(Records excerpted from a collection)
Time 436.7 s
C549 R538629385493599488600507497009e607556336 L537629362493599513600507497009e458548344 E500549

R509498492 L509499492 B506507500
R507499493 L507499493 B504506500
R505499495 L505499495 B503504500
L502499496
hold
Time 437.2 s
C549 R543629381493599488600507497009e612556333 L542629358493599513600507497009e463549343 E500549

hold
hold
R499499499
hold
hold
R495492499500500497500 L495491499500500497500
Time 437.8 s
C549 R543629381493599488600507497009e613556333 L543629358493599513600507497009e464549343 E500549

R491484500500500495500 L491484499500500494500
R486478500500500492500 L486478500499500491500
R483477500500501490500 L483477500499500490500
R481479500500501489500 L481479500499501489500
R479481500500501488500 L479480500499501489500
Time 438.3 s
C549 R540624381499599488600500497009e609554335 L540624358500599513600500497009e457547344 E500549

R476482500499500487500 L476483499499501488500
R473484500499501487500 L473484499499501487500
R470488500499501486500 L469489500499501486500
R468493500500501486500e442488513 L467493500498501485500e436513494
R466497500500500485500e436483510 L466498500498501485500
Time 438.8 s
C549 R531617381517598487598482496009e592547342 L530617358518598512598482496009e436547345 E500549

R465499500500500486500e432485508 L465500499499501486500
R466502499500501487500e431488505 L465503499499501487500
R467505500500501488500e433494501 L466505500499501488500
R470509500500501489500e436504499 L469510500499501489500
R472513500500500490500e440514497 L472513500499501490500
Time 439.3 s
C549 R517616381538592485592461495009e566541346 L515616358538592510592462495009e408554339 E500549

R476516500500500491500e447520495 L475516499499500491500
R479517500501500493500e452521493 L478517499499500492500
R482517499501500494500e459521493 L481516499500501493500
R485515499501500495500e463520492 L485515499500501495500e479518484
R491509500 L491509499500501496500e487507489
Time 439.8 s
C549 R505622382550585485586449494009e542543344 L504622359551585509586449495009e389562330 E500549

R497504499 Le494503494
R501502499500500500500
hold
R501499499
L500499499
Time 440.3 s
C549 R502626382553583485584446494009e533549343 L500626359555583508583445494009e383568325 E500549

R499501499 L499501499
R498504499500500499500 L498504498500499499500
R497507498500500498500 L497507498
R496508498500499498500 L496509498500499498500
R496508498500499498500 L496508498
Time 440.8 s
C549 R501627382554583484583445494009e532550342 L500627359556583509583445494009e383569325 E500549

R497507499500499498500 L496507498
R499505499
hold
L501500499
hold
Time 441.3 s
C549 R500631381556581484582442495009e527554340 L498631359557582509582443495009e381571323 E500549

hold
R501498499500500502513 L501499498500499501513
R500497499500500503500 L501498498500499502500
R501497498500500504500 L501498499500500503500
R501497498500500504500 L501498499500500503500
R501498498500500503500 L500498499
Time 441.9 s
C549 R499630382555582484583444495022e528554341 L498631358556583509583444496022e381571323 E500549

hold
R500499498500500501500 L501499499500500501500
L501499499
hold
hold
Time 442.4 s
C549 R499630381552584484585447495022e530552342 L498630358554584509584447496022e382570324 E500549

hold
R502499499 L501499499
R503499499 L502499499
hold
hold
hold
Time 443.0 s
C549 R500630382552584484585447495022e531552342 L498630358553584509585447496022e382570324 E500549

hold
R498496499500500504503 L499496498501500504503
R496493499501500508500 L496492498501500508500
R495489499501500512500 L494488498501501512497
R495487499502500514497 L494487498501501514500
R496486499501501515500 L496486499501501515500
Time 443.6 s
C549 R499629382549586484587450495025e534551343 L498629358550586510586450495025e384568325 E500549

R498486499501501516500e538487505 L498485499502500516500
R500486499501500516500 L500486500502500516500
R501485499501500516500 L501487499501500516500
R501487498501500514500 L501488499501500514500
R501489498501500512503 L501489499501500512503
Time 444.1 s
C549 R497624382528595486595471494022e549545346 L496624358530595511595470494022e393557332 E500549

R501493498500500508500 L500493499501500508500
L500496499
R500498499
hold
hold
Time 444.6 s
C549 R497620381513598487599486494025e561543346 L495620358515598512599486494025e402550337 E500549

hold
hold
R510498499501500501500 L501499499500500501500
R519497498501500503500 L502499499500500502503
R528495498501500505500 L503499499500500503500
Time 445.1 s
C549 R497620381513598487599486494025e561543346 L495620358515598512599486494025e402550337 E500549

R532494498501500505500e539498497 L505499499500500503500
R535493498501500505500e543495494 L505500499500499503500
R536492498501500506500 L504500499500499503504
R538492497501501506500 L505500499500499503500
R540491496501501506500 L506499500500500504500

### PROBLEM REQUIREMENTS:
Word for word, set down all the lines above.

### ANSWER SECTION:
Time 436.7 s
C549 R538629385493599488600507497009e607556336 L537629362493599513600507497009e458548344 E500549

R509498492 L509499492 B506507500
R507499493 L507499493 B504506500
R505499495 L505499495 B503504500
L502499496
hold
Time 437.2 s
C549 R543629381493599488600507497009e612556333 L542629358493599513600507497009e463549343 E500549

hold
hold
R499499499
hold
hold
R495492499500500497500 L495491499500500497500
Time 437.8 s
C549 R543629381493599488600507497009e613556333 L543629358493599513600507497009e464549343 E500549

R491484500500500495500 L491484499500500494500
R486478500500500492500 L486478500499500491500
R483477500500501490500 L483477500499500490500
R481479500500501489500 L481479500499501489500
R479481500500501488500 L479480500499501489500
Time 438.3 s
C549 R540624381499599488600500497009e609554335 L540624358500599513600500497009e457547344 E500549

R476482500499500487500 L476483499499501488500
R473484500499501487500 L473484499499501487500
R470488500499501486500 L469489500499501486500
R468493500500501486500e442488513 L467493500498501485500e436513494
R466497500500500485500e436483510 L466498500498501485500
Time 438.8 s
C549 R531617381517598487598482496009e592547342 L530617358518598512598482496009e436547345 E500549

R465499500500500486500e432485508 L465500499499501486500
R466502499500501487500e431488505 L465503499499501487500
R467505500500501488500e433494501 L466505500499501488500
R470509500500501489500e436504499 L469510500499501489500
R472513500500500490500e440514497 L472513500499501490500
Time 439.3 s
C549 R517616381538592485592461495009e566541346 L515616358538592510592462495009e408554339 E500549

R476516500500500491500e447520495 L475516499499500491500
R479517500501500493500e452521493 L478517499499500492500
R482517499501500494500e459521493 L481516499500501493500
R485515499501500495500e463520492 L485515499500501495500e479518484
R491509500 L491509499500501496500e487507489
Time 439.8 s
C549 R505622382550585485586449494009e542543344 L504622359551585509586449495009e389562330 E500549

R497504499 Le494503494
R501502499500500500500
hold
R501499499
L500499499
Time 440.3 s
C549 R502626382553583485584446494009e533549343 L500626359555583508583445494009e383568325 E500549

R499501499 L499501499
R498504499500500499500 L498504498500499499500
R497507498500500498500 L497507498
R496508498500499498500 L496509498500499498500
R496508498500499498500 L496508498
Time 440.8 s
C549 R501627382554583484583445494009e532550342 L500627359556583509583445494009e383569325 E500549

R497507499500499498500 L496507498
R499505499
hold
L501500499
hold
Time 441.3 s
C549 R500631381556581484582442495009e527554340 L498631359557582509582443495009e381571323 E500549

hold
R501498499500500502513 L501499498500499501513
R500497499500500503500 L501498498500499502500
R501497498500500504500 L501498499500500503500
R501497498500500504500 L501498499500500503500
R501498498500500503500 L500498499
Time 441.9 s
C549 R499630382555582484583444495022e528554341 L498631358556583509583444496022e381571323 E500549

hold
R500499498500500501500 L501499499500500501500
L501499499
hold
hold
Time 442.4 s
C549 R499630381552584484585447495022e530552342 L498630358554584509584447496022e382570324 E500549

hold
R502499499 L501499499
R503499499 L502499499
hold
hold
hold
Time 443.0 s
C549 R500630382552584484585447495022e531552342 L498630358553584509585447496022e382570324 E500549

hold
R498496499500500504503 L499496498501500504503
R496493499501500508500 L496492498501500508500
R495489499501500512500 L494488498501501512497
R495487499502500514497 L494487498501501514500
R496486499501501515500 L496486499501501515500
Time 443.6 s
C549 R499629382549586484587450495025e534551343 L498629358550586510586450495025e384568325 E500549

R498486499501501516500e538487505 L498485499502500516500
R500486499501500516500 L500486500502500516500
R501485499501500516500 L501487499501500516500
R501487498501500514500 L501488499501500514500
R501489498501500512503 L501489499501500512503
Time 444.1 s
C549 R497624382528595486595471494022e549545346 L496624358530595511595470494022e393557332 E500549

R501493498500500508500 L500493499501500508500
L500496499
R500498499
hold
hold
Time 444.6 s
C549 R497620381513598487599486494025e561543346 L495620358515598512599486494025e402550337 E500549

hold
hold
R510498499501500501500 L501499499500500501500
R519497498501500503500 L502499499500500502503
R528495498501500505500 L503499499500500503500
Time 445.1 s
C549 R497620381513598487599486494025e561543346 L495620358515598512599486494025e402550337 E500549

R532494498501500505500e539498497 L505499499500500503500
R535493498501500505500e543495494 L505500499500499503500
R536492498501500506500 L504500499500499503504
R538492497501501506500 L505500499500499503500
R540491496501501506500 L506499500500500504500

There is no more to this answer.